Шеп тер, смывал, ополаскивал, стараясь удалить пятна крови, и делал это так, словно не испытывает никакого раздражения. Конечно, никаких проблем, просто еще один момент, когда приходится притворяться.
– Очень надеюсь, что все это пройдет, когда закончится курс лечения, – добавила она. – Я же не смогу держать ювелирную пилу, если не буду чувствовать рук.
– Насколько я понял, единственный специальный эффект, который может остаться, – это озноб.
– Извини, что ты сказал? Он стал говорить громче.
– Я сказал, что насколько я по…
– Шепард, я пошутила.
Разумеется, она пошутила. Он все время забывал, что Глинис – все еще Глинис – так любимая Погачником тавтология – и он не должен обращаться с ней как с ребенком. Однако следующая его фраза была очень в духе заботливых родителей и внушала неловкость, пробуждала пугающее чувство соучастия, которое возникло у него при первом посещении доктора Нокса.
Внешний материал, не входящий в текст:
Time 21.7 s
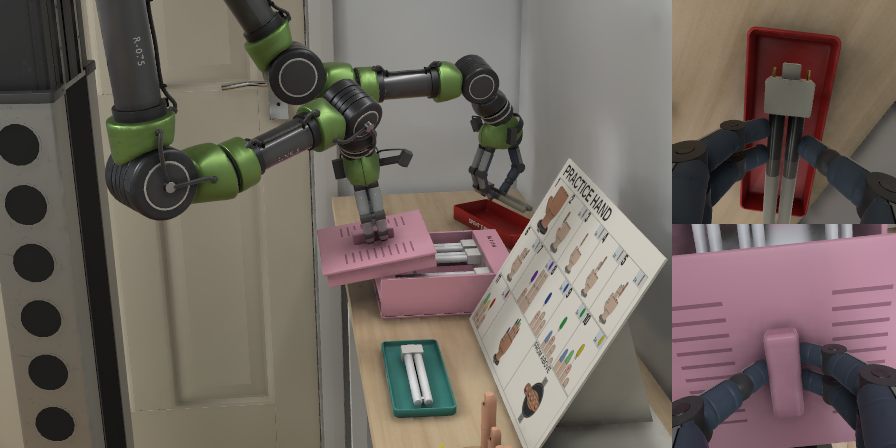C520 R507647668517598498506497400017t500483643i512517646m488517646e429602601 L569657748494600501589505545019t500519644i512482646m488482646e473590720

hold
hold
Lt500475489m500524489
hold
– Тебе лучше относиться ко всему как к временным неудобствам, – сказал он. – Я понимаю, тебе кажется, что это самые сложные девять месяцев твоей жизни, но надо помнить, что и невропатия, и боли, и сыпь – все это закончится после курса лекарств. Старайся думать о счастливом конце.
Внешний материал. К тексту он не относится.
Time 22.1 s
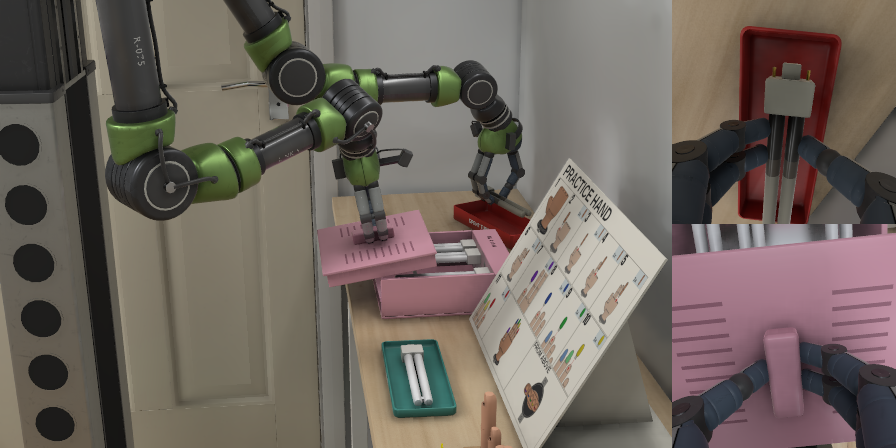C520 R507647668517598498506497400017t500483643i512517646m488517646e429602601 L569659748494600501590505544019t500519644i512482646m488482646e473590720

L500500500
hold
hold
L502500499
– Все, что я могу сказать, – если это значит, что я нетерпима к этому «Лифту в Манхэттен», то уж и не знаю, что значит быть терпимой.
«Лифт в Манхэттен» – это, разумеется, курс алимты и цисплатина. Проявление бунтарского темперамента помогало его жене не только развлекаться и получать удовольствие, но и давало некоторое ощущение власти. Фармацевтические компании задумались бы о названиях своих лекарственных препаратов, услышь они, как она их высмеивала: «Эменд» (Аминь), «Ативан» (Этаон), «Максидекс» (Максидиск). Глинис обладала талантом перефразировать слова, находить интересное и смешное, впрочем, вполне безобидное в самом заурядном: лоразепам был превращен в сладкий марципан, домперидон в Дом Периньон, лансопразол в лэймси дивей, похоже на песенку сороковых годов. Все эти лекарства были необходимы, чтобы уменьшить «специальные эффекты» химии, у них, в свою очередь, также имелись «специальные эффекты», которые требовали новых лекарств, с еще более сильными «специфическими эффектами», таким образом, количество таблеток, принимаемых Глинис, могло увеличиваться до бесконечности. К сожалению, прозвища, которые она придумывала, не могли спасти ее тело от того, во что оно превратилось: по выражению самой Глинис, в «свалку токсичных отходов».
– По крайней мере, бессонница должна пройти через пару дней, – заметил Шеп. – Многие люди мучаются неделями.
– Да уж, я счастливая.
Шеп поднес кардиган к свету. На нем все еще виднелись розоватые пятна. Надо завтра в обеденный перерыв отвезти его в химчистку. Через три часа уже пора вставать, хотя процедура предполагает, что сначала следует лечь, что вряд ли получится.
– Тебе удалось сегодня поговорить с мамой или опять общалась с ее автоответчиком?
– Нет, я с ней не разговаривала. Да и зачем? Что мне сказать? Да, я приняла фолиевую кислоту и птеродактиля? – Шеп с трудом вспомнил, что так она называла пиридоксин. – Со мной ничего не происходит. Я занята лишь тем, что смотрю телевизор. Мы даже о погоде не можем поговорить. Какая погода, если я не выхожу из дому. Мы больше не можем обсуждать по полчаса, что я ела.
– Следует понимать, что этого мало.
– Не начинай.
– А я и не прекращал.
Шеп достал сушилку и аккуратно расправил свитер, чтобы он не деформировался. Поднявшись наверх, он промыл тряпки и занялся следами крови на ковре. Однако ему удалось лишь превратить маленькие темные пятнышки в огромные розовые круги. Он надеялся, что со временем сможет привести ковер в порядок, используя средства для интенсивной очистки. Сейчас лучше подумать о том, что владелец квартиры может вычесть из суммы депозита стоимость испорченного ковра. Проклятье, надо будет потом посыпать пятна солью. В нем появилось новое, более значительное и яркое, что должно было беспокоить гораздо больше: апатия. По большому счету, его совершенно не волновал ковер. Его не волновала сумма депозита. Пятна на ковре не вызывали никаких эмоций, как и замоченная в раковине ветошь. Он явственно ощущал нарастающую внутреннюю свободу. И выражение его лица не изменится в конце этой виртуальной игры из-за осознания, что нет предела количеству вещей, до которых ему нет дела.
Вернувшись в кухню, он осторожно коснулся неоконченной темы.